Mais gente mora na antiga Cerâmica abandonada. Uma senhora chega a atender a campainha. "Não tenho a chave. Não vou abrir. Não moro aqui".

O abandono persiste, e tentar falar com a família sobre o assunto não foi possível. O império ruiu e se fechou para o mundo. Mas as lembranças de quem viveu essa época de desenvolvimento e crescimento continuam vivas, mesmo que escondidas pelos escombros de um passado que, infelizmente, continua se perdendo dia a dia.


São Caetano vai preservar fachada de antiga fábrica

A demolição das paredes que compunham parte das Indústrias Reunidas Fábricas Matarazzo começaram em outubro e devem durar cerca de dois meses. A prefeitura tem a intenção de erguer um parque no local, mas ainda depende de autorização da Cetesb (Companhia Ambiental do Estado de São Paulo).

A administração apresentou ao órgão estadual estudo de investigação ambiental e avaliação de risco da área.

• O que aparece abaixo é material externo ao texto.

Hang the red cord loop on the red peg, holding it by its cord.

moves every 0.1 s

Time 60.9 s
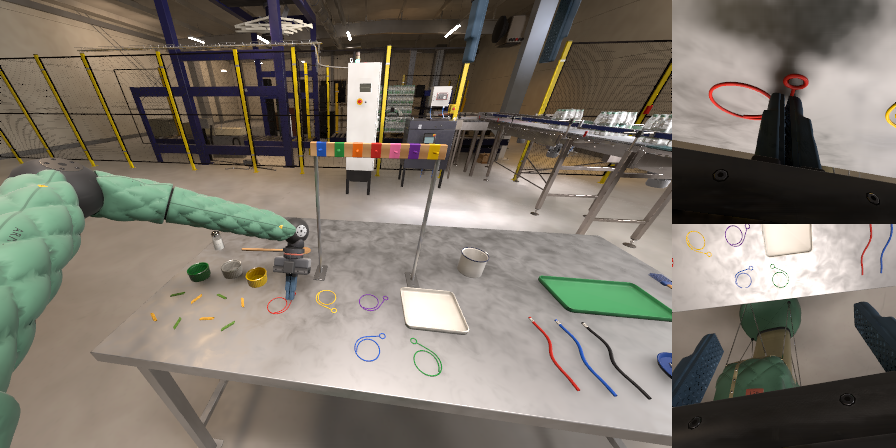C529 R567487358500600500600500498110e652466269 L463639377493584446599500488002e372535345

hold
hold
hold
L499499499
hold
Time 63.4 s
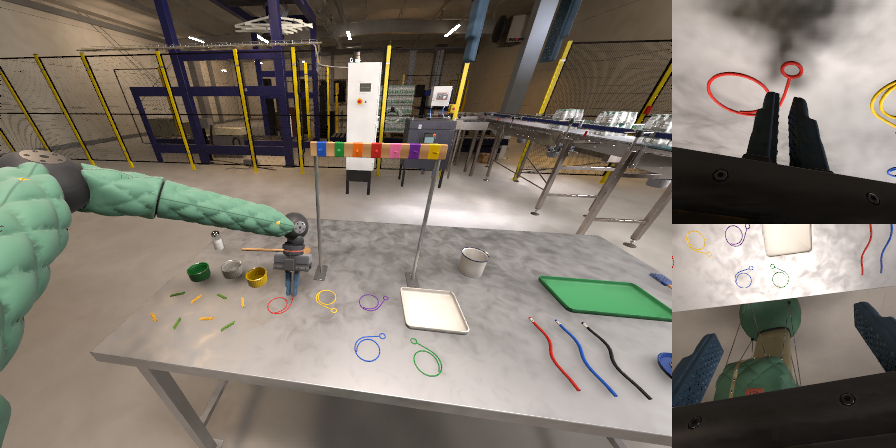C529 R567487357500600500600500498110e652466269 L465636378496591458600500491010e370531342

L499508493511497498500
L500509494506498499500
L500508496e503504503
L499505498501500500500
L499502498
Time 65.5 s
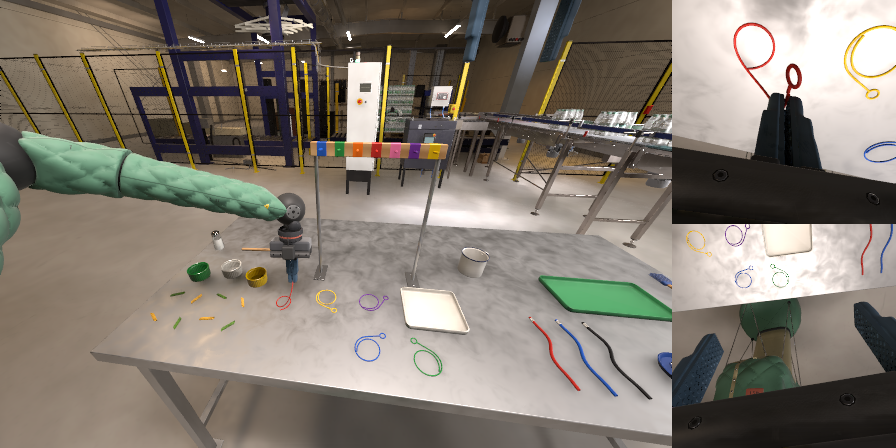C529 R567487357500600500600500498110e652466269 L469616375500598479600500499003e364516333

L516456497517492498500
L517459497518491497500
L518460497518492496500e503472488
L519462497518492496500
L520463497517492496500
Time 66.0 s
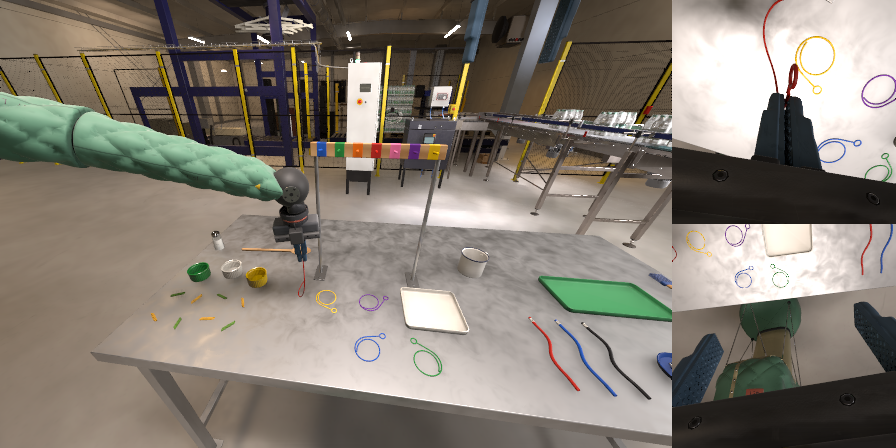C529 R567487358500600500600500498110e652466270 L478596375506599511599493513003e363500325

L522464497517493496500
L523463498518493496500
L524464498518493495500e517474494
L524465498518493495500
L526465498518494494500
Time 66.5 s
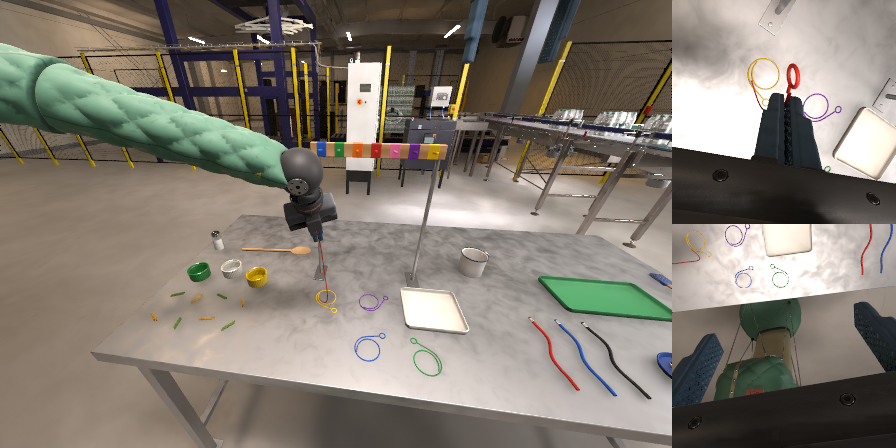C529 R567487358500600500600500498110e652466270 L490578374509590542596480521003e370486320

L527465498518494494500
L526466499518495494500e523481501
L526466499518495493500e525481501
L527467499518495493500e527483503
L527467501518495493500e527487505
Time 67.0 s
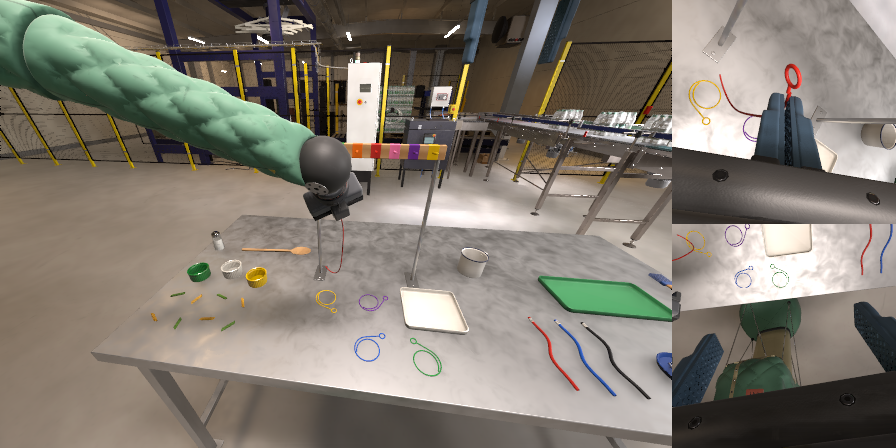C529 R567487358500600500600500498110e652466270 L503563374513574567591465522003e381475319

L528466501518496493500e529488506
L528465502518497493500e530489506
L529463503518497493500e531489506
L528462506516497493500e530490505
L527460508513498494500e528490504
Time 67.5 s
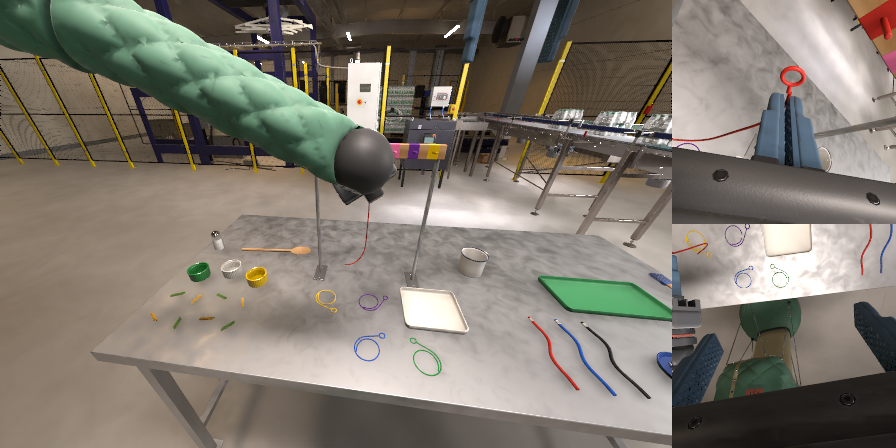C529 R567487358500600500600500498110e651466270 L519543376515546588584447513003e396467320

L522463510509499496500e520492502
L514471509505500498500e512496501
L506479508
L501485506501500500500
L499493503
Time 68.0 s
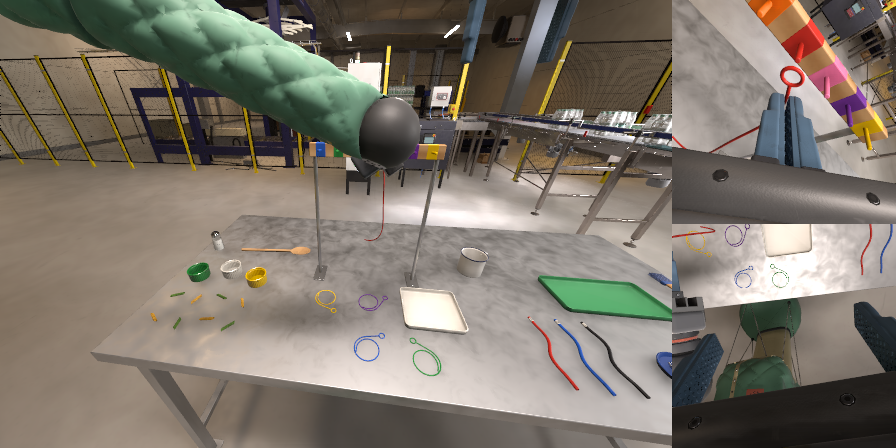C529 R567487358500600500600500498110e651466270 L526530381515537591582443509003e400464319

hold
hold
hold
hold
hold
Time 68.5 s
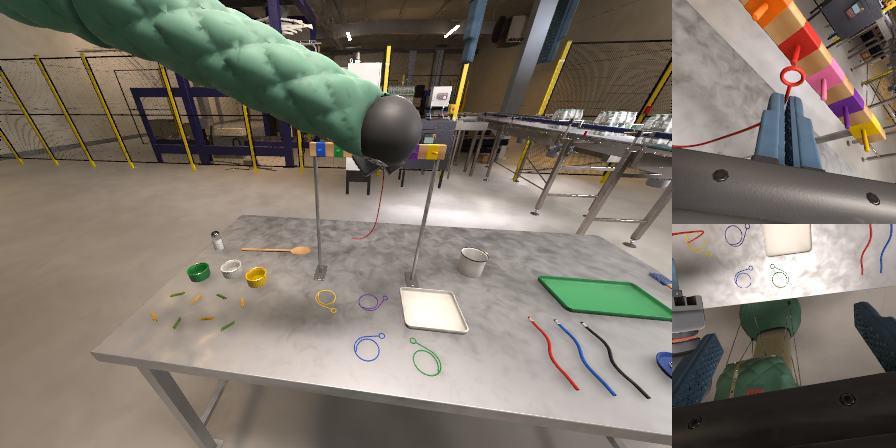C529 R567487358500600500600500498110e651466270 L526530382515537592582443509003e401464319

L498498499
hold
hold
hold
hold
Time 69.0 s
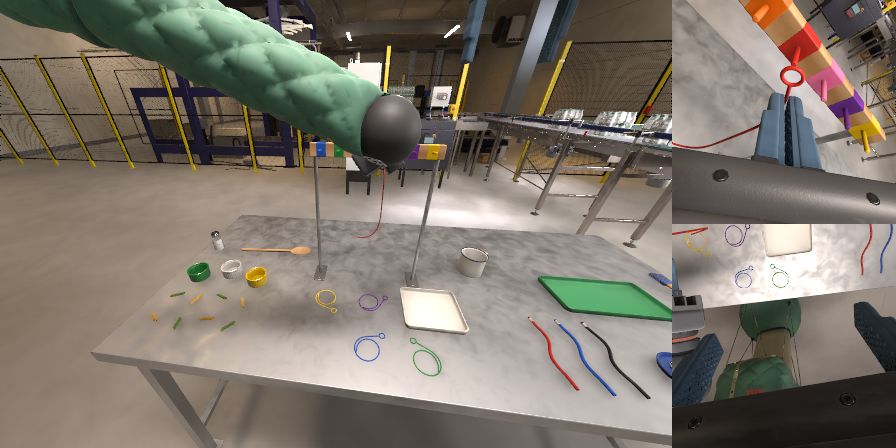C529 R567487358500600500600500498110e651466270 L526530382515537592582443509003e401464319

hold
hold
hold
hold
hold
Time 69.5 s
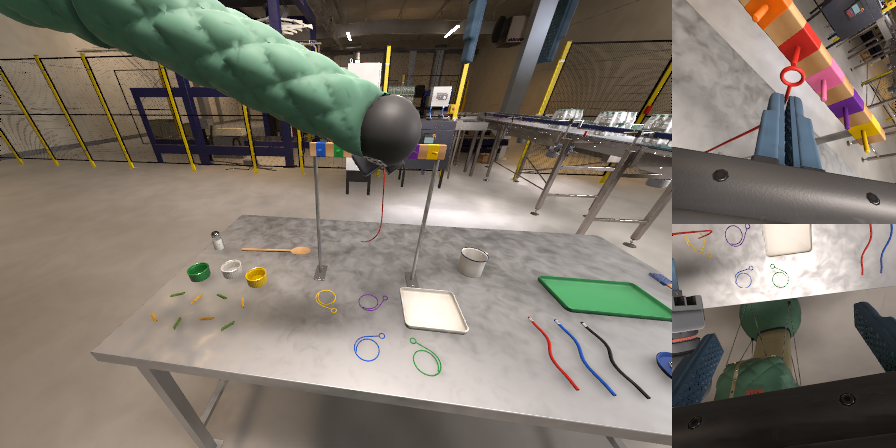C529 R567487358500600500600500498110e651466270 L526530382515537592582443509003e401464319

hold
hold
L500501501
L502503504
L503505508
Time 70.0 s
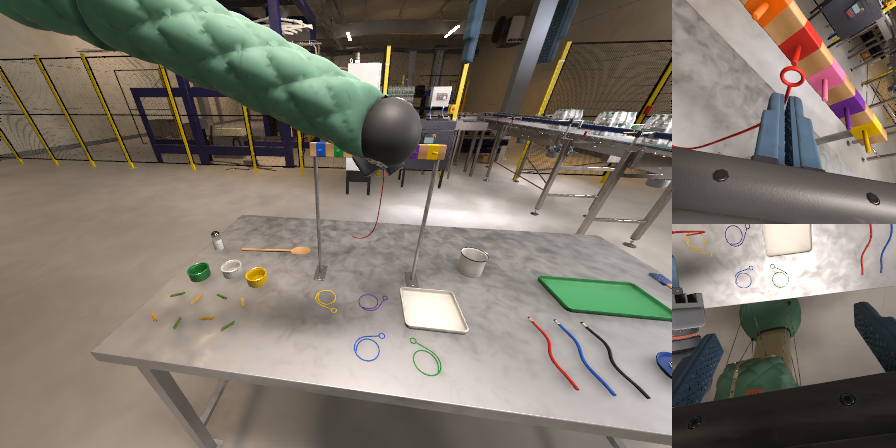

De acordo com a Cetesb, esses estudos definirão possíveis medidas de remediação para o local e somente então serão autorizados usos futuros para a área.

No início da demolição, a intenção do secretário de obras da cidade, Júlio Marcucci, era preservar o prédio que está instalado no terreno para abrigar uma escola de educação ambiental. No entanto, devido ao estado de abandono da construção, apenas a fachada da Praça Comendador Ermelino Matarazzo ficará intacta.


Todo o processo de demolição está sendo documentado, conforme Marucci. "As paredes foram filmadas e fotografadas antes de vir abaixo. Todo esse material será reunido posteriormente e apresentado na escola de educação ambiental como uma forma de fazer com que as crianças conheçam a história da industrialização do município, que começou com a Matarazzo", garante.